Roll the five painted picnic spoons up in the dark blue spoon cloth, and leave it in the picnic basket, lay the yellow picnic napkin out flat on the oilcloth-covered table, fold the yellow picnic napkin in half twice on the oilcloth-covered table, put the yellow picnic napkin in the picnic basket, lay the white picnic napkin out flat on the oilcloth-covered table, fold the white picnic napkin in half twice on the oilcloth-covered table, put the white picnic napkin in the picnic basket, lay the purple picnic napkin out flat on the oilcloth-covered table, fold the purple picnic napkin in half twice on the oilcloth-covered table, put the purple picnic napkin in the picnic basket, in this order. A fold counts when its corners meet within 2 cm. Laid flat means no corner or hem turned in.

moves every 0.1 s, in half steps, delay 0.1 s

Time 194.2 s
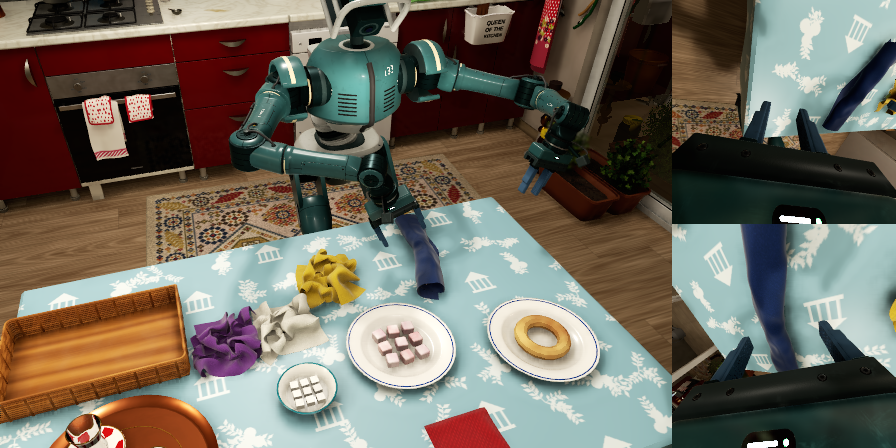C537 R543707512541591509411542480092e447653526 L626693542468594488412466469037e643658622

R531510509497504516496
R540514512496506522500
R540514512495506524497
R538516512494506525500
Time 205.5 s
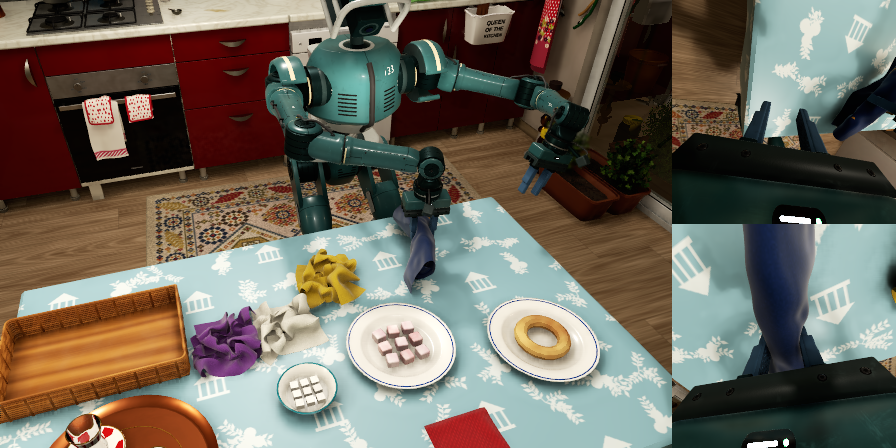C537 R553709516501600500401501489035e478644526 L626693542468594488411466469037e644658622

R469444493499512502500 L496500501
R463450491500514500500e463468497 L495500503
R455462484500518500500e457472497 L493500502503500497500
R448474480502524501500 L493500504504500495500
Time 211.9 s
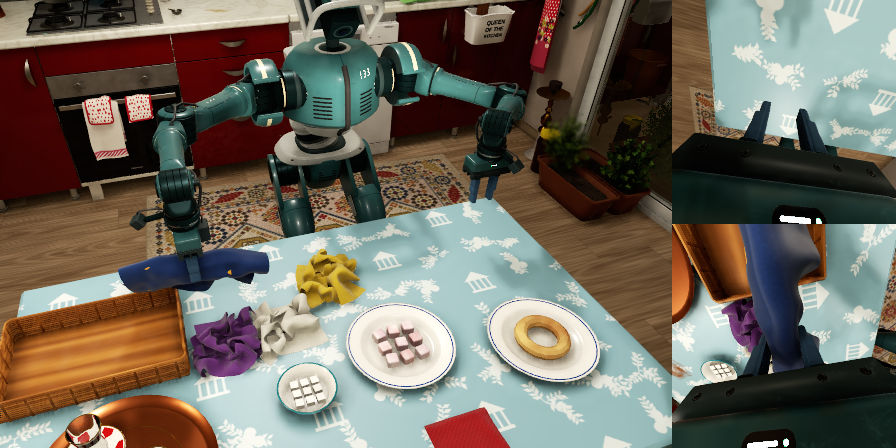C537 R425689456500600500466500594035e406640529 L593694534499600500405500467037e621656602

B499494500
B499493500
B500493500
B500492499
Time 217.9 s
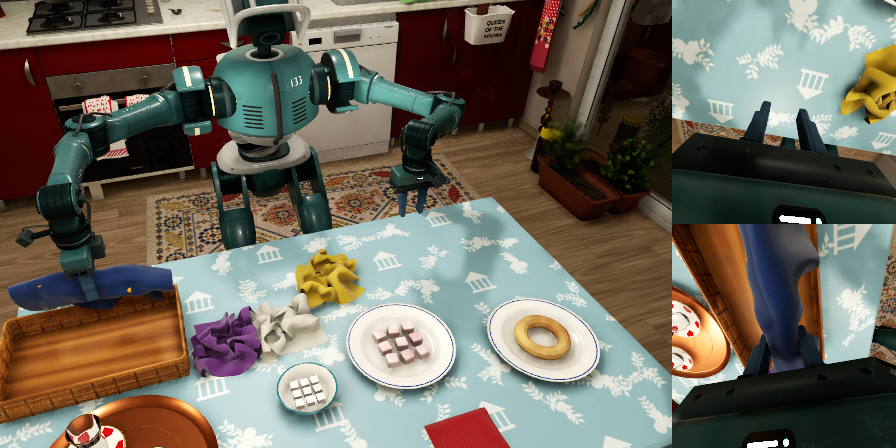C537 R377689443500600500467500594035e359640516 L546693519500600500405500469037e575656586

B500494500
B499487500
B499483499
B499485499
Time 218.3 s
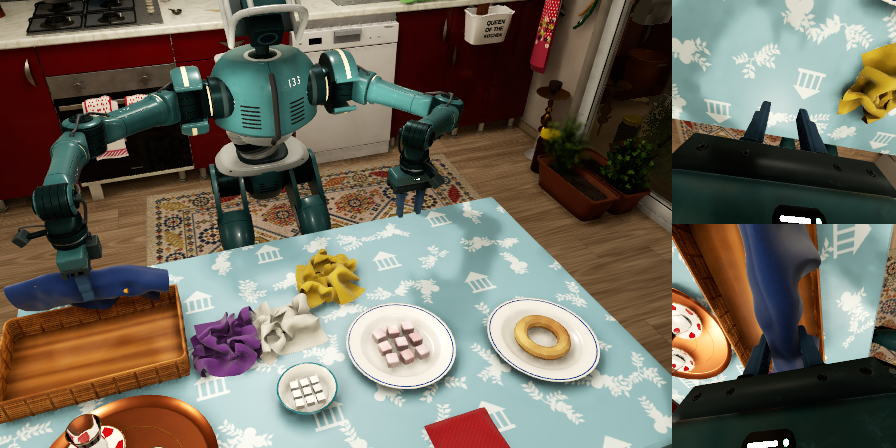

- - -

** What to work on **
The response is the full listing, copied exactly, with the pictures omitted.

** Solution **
Roll the five painted picnic spoons up in the dark blue spoon cloth, and leave it in the picnic basket, lay the yellow picnic napkin out flat on the oilcloth-covered table, fold the yellow picnic napkin in half twice on the oilcloth-covered table, put the yellow picnic napkin in the picnic basket, lay the white picnic napkin out flat on the oilcloth-covered table, fold the white picnic napkin in half twice on the oilcloth-covered table, put the white picnic napkin in the picnic basket, lay the purple picnic napkin out flat on the oilcloth-covered table, fold the purple picnic napkin in half twice on the oilcloth-covered table, put the purple picnic napkin in the picnic basket, in this order. A fold counts when its corners meet within 2 cm. Laid flat means no corner or hem turned in.

moves every 0.1 s, in half steps, delay 0.1 s

Time 194.2 s
C537 R543707512541591509411542480092e447653526 L626693542468594488412466469037e643658622

R531510509497504516496
R540514512496506522500
R540514512495506524497
R538516512494506525500
Time 205.5 s
C537 R553709516501600500401501489035e478644526 L626693542468594488411466469037e644658622

R469444493499512502500 L496500501
R463450491500514500500e463468497 L495500503
R455462484500518500500e457472497 L493500502503500497500
R448474480502524501500 L493500504504500495500
Time 211.9 s
C537 R425689456500600500466500594035e406640529 L593694534499600500405500467037e621656602

B499494500
B499493500
B500493500
B500492499
Time 217.9 s
C537 R377689443500600500467500594035e359640516 L546693519500600500405500469037e575656586

B500494500
B499487500
B499483499
B499485499
Time 218.3 s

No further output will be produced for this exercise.